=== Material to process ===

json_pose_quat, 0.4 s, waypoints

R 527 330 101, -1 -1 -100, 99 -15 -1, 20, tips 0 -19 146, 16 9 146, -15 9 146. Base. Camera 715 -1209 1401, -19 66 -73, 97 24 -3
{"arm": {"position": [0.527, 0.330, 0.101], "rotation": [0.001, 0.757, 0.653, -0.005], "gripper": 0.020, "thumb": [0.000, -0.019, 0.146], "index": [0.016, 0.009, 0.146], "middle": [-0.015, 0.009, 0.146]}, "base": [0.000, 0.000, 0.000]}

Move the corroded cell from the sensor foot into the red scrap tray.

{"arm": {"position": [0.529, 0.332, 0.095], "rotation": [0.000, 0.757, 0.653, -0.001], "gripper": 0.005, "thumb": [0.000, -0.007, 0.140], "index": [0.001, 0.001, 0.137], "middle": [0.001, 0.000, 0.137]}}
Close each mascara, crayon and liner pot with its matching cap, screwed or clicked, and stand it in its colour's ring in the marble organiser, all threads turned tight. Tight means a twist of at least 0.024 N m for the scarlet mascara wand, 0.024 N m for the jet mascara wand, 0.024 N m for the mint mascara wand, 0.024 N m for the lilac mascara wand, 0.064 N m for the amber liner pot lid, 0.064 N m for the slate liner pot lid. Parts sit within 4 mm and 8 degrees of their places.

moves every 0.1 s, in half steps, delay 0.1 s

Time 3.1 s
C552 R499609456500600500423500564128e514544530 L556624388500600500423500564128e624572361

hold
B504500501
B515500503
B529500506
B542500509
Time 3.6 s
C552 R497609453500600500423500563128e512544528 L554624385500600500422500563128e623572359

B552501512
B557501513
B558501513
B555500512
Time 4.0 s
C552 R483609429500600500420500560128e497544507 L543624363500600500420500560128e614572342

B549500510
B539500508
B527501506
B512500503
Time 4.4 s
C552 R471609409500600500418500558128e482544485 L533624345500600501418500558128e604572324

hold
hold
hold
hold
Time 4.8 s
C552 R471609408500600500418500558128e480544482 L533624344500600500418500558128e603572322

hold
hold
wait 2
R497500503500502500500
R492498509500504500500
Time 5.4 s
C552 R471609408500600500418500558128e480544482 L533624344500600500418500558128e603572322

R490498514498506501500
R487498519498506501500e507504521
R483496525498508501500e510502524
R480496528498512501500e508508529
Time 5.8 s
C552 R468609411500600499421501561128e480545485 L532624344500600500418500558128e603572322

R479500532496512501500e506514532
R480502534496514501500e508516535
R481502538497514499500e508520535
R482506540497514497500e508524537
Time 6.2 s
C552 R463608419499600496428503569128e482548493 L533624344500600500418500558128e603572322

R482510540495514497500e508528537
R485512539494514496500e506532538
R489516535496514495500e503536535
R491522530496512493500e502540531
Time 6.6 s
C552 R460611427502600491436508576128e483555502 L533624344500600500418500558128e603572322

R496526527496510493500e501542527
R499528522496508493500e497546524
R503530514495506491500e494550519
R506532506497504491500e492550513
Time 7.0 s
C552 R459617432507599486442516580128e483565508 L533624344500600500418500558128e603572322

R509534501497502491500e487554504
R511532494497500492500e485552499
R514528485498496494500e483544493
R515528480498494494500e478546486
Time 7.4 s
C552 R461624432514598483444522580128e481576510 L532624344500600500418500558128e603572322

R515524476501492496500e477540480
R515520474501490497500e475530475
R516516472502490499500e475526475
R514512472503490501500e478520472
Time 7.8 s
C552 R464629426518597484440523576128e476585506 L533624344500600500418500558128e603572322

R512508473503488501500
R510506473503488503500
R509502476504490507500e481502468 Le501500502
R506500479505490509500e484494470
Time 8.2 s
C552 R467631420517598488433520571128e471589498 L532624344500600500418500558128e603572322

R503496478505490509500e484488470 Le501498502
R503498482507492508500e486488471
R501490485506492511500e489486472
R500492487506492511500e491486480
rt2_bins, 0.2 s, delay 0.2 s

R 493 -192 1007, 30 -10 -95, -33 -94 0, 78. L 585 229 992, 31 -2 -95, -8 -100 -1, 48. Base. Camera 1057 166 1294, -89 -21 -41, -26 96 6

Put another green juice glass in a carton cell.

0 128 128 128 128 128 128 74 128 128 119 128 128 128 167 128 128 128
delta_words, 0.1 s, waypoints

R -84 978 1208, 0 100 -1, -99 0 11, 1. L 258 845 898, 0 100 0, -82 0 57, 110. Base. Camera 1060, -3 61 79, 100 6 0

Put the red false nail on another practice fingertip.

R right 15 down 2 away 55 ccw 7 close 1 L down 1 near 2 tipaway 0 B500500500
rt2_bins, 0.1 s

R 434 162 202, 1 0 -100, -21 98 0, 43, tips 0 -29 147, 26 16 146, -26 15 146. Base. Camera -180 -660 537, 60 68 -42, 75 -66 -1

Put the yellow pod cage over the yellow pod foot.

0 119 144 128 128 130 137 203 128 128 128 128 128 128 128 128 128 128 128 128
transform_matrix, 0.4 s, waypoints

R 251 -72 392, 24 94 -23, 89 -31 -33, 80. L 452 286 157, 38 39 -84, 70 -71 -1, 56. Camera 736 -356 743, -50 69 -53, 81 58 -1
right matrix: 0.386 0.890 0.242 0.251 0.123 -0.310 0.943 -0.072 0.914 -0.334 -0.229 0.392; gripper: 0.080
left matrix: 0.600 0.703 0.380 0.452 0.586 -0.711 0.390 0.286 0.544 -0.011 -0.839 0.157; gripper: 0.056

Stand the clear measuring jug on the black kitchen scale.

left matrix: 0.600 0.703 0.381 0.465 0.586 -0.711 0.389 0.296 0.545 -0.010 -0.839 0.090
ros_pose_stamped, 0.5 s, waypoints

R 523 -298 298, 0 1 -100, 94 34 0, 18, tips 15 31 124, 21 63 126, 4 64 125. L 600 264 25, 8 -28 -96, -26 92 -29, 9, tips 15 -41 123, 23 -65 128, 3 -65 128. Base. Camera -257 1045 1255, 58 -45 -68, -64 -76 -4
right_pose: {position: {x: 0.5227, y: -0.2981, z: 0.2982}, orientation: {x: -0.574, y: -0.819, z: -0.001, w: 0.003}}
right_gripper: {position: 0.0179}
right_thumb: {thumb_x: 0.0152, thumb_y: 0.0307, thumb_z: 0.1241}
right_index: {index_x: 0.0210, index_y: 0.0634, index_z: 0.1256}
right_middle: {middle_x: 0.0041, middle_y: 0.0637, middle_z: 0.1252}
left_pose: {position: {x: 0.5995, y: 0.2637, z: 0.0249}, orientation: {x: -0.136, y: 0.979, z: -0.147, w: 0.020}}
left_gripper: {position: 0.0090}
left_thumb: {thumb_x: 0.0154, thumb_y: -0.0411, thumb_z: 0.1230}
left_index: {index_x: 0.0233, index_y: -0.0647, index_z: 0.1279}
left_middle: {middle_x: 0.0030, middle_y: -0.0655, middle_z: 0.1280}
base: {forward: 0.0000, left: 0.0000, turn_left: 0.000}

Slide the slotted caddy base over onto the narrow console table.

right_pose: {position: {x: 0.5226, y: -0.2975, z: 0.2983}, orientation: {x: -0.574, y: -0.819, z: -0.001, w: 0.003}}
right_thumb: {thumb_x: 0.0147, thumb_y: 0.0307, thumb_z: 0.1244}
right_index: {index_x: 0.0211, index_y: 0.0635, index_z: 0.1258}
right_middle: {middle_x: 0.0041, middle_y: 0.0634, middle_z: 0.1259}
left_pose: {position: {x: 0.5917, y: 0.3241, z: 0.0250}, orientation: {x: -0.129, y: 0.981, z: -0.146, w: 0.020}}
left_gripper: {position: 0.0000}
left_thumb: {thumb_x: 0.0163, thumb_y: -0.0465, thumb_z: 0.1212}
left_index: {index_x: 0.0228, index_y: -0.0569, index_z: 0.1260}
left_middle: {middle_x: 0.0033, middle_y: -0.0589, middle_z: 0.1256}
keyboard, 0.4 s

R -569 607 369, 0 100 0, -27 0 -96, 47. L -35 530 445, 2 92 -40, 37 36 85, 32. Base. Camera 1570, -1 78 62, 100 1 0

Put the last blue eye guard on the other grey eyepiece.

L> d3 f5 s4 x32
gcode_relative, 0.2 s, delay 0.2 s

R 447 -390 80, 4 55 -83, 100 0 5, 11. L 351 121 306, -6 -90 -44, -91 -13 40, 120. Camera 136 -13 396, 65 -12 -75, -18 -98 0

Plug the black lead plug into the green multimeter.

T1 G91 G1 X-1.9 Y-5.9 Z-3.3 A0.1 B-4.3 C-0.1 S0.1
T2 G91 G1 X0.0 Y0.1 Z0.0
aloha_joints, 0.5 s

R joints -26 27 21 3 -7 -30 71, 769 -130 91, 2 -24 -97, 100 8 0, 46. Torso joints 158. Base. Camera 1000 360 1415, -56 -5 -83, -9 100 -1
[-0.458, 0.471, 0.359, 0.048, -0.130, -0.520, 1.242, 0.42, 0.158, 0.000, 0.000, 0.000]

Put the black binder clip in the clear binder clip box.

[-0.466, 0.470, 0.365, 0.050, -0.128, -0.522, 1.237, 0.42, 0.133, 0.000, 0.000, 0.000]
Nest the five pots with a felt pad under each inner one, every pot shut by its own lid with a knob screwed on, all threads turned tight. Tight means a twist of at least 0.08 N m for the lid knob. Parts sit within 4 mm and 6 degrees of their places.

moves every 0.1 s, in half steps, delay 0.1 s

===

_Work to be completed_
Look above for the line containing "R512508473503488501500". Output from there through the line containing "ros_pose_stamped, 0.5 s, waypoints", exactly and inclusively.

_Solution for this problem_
R512508473503488501500
R510506473503488503500
R509502476504490507500e481502468 Le501500502
R506500479505490509500e484494470
Time 8.2 s
C552 R467631420517598488433520571128e471589498 L532624344500600500418500558128e603572322

R503496478505490509500e484488470 Le501498502
R503498482507492508500e486488471
R501490485506492511500e489486472
R500492487506492511500e491486480
rt2_bins, 0.2 s, delay 0.2 s

R 493 -192 1007, 30 -10 -95, -33 -94 0, 78. L 585 229 992, 31 -2 -95, -8 -100 -1, 48. Base. Camera 1057 166 1294, -89 -21 -41, -26 96 6

Put another green juice glass in a carton cell.

0 128 128 128 128 128 128 74 128 128 119 128 128 128 167 128 128 128
delta_words, 0.1 s, waypoints

R -84 978 1208, 0 100 -1, -99 0 11, 1. L 258 845 898, 0 100 0, -82 0 57, 110. Base. Camera 1060, -3 61 79, 100 6 0

Put the red false nail on another practice fingertip.

R right 15 down 2 away 55 ccw 7 close 1 L down 1 near 2 tipaway 0 B500500500
rt2_bins, 0.1 s

R 434 162 202, 1 0 -100, -21 98 0, 43, tips 0 -29 147, 26 16 146, -26 15 146. Base. Camera -180 -660 537, 60 68 -42, 75 -66 -1

Put the yellow pod cage over the yellow pod foot.

0 119 144 128 128 130 137 203 128 128 128 128 128 128 128 128 128 128 128 128
transform_matrix, 0.4 s, waypoints

R 251 -72 392, 24 94 -23, 89 -31 -33, 80. L 452 286 157, 38 39 -84, 70 -71 -1, 56. Camera 736 -356 743, -50 69 -53, 81 58 -1
right matrix: 0.386 0.890 0.242 0.251 0.123 -0.310 0.943 -0.072 0.914 -0.334 -0.229 0.392; gripper: 0.080
left matrix: 0.600 0.703 0.380 0.452 0.586 -0.711 0.390 0.286 0.544 -0.011 -0.839 0.157; gripper: 0.056

Stand the clear measuring jug on the black kitchen scale.

left matrix: 0.600 0.703 0.381 0.465 0.586 -0.711 0.389 0.296 0.545 -0.010 -0.839 0.090
ros_pose_stamped, 0.5 s, waypoints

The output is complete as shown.